Para as tribos isoladas, não se deve partir do entendimento de que a reserva venha a ser um
pedaço intocável da natureza, onde o índio seria apenas um dos elementos de composição
do cenário geral da fauna e da flora. Talvez fosse conveniente a sub-demarcação, dentro
desse tipo de reserva, de uma área com amplitude suficiente para que os índios isolados
desenvolvam suas atividades sem interferências, ficando a área em redor com status
semelhante ao de um parque de proteção ambiental. Nesse contexto, os contatos culturais
necessários se estabeleceriam com profissionalismo e com todas as precauções devidas.

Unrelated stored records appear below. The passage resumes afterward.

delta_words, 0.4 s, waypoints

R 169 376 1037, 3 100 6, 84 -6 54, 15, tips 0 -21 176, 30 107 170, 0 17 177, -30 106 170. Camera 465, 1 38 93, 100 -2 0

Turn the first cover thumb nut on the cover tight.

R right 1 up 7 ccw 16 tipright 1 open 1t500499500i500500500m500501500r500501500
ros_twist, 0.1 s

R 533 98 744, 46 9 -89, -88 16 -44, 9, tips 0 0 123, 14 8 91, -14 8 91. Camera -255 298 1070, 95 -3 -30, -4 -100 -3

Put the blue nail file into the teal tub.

Essa interface da questão indígena com a questão ambiental deixa à mostra que também os
parques de proteção ecológica exigem uma redefinição de política de ação profundamente
debatida, no que tange à sua tipologia, administração e gerência e à definição das atividades
neles desenvolvidas, sejam de defesa e segurança, sejam atividades científicas ou
econômicas. Como se pode depreender, a execução de uma tal política indigenista traria
ganhos incomensuráveis para o país em todos os sentidos podendo, no campo econômico,
vir a ser uma referência fundamental para bons projetos e planos de desenvolvimento.

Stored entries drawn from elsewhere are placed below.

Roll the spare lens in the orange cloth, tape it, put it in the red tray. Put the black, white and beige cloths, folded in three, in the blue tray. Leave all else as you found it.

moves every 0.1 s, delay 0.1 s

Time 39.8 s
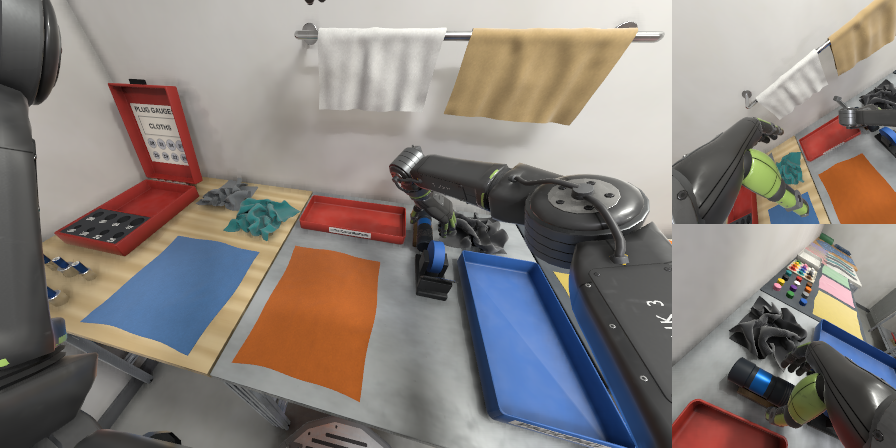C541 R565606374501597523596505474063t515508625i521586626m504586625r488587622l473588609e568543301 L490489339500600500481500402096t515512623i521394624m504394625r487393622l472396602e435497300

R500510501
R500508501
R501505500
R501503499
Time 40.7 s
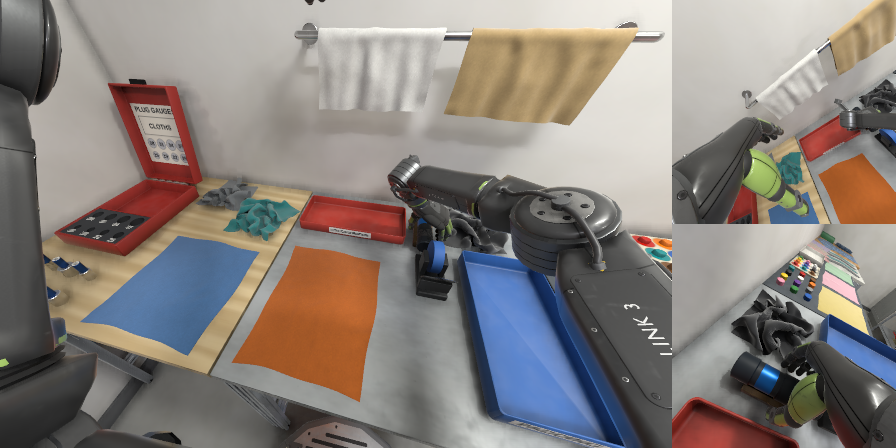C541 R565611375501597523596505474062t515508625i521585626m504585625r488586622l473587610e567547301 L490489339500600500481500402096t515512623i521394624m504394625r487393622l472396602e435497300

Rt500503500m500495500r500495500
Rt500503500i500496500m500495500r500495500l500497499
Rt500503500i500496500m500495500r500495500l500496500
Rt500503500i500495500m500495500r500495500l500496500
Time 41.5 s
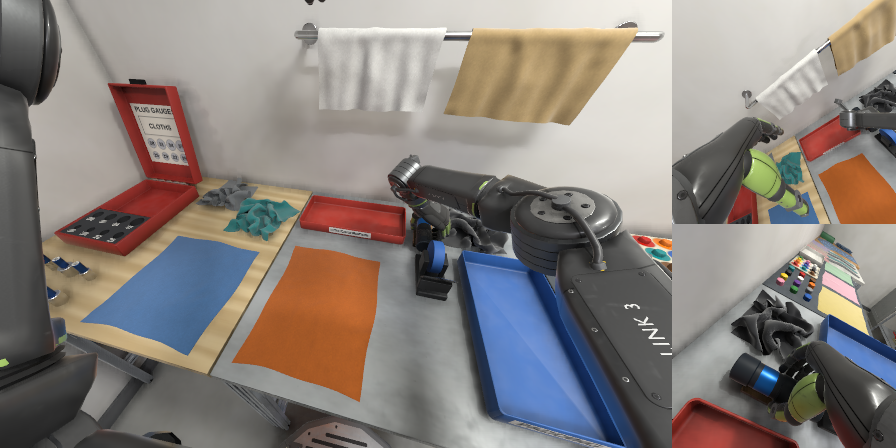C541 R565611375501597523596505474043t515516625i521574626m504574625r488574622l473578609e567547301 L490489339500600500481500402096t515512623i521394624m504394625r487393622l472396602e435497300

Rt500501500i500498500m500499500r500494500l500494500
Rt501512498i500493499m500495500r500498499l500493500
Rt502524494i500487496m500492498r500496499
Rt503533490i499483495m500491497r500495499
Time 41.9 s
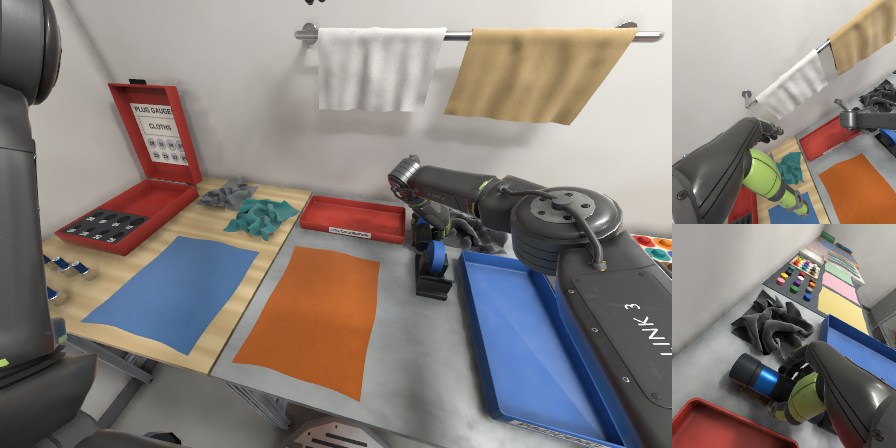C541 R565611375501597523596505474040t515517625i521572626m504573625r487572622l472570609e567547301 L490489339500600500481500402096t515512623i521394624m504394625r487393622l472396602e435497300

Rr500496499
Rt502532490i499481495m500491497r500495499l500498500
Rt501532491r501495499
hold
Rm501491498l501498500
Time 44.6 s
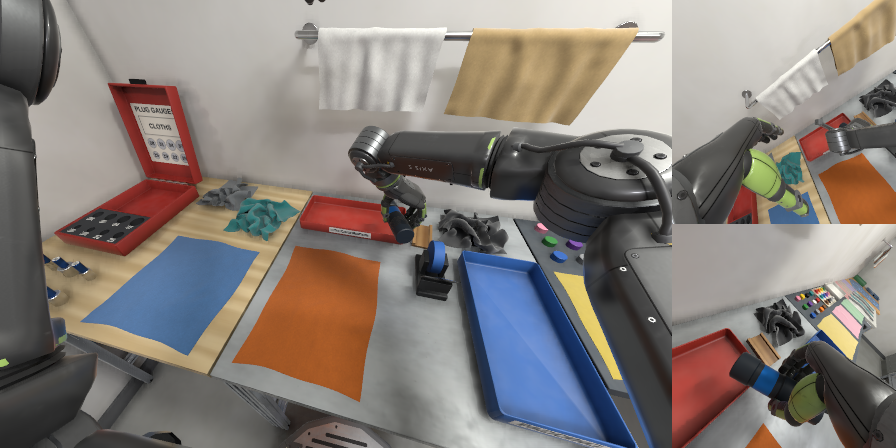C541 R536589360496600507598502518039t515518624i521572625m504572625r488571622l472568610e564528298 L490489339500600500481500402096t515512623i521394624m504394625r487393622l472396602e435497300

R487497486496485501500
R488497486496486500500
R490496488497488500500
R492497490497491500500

Outro aspecto de necessária compreensão é que na política indigenista o papel mais
importante deve ser representado pelo ensino. O ensino, laico e especializado, deve ser
compreendido como fator de libertação e não de alienação dos indígenas. Apenas a tomada
de consciência que o ensino proporciona é que poderá fazer com que os indígenas venham a
se posicionar no mundo globalizado sem que seja arranhada sua auto-estima. A partir de
então, poderão estabelecer de maneira independente as diretrizes da manutenção de sua
identidade e de sua cultura, bem como de que modo elas deverão conviver e interagir com o
compasso das culturas brasileira e global. Com isso, por exemplo, os índios poderão vir a
serem antropólogos e não apenas objetos da antropologia.

7. Conclusão:

Voltando à Raposa-Serra do Sol, o mais sensato seria o Estado comprometer-se a realizar o


projeto que lhe falta, com todos os seus aspectos físicos, sociais e jurídicos. Não se trata de
responder a “testes” de boa vontade governamental nem de dar provas voluntariosas de
atitudes políticas. Trata-se simplesmente de fazer o que deve ser feito. Definir a natureza, a
extensão e as nuances do direito que se reconhece possuírem os macuxís sobre toda aquela
região e em que medida se podem conflitar com o possível direito de outros grupos e do
próprio Estado sobre terras da mesma região. Depois disso, programar completo estudo que
embase um zoneamento sobre as reais possibilidades de exploração sustentável da área e a
possível criação de núcleos de vivência e produção com normas ambientais adequadas,
dotados de razoável infra-estrutura, nos quais os índios e mestiços possam dispor de boa
assistência de educação e de saúde. Seria conveniente criarem-se escolas técnicas especiais
para eles e com eles, um belo desafio para tecnólogos e educadores. E, porque não, até uma
universidade, concebida e fundamentada a partir de sua cultura ancestral. Poder-se-ia
estabelecer também normas para o exercício da propriedade comum e individual, usando
modernos conceitos cooperativistas. Quanto às atuais fazendas de arroz e soja, o mais
sensato seria reconhecer-se que se instalaram em terras da União sobre as quais os
indígenas detêm direitos, mas não a propriedade absoluta. Depois, com a correção de
eventuais distorções ambientais que tenham sido cometidas, estabelecerem-se concessões
de maneira negociada para suas atividades, com limites geográficos e condições de usufruto,
contando com a participação dos índios nas negociações, para que se assegurem da defesa
de seus interesses. Se for verdade que as crises enfrentadas com inteligência transformam-
se em oportunidades para a criatividade, esse poderia ser um projeto-piloto para marcar a
implantação de uma nova política indigenista.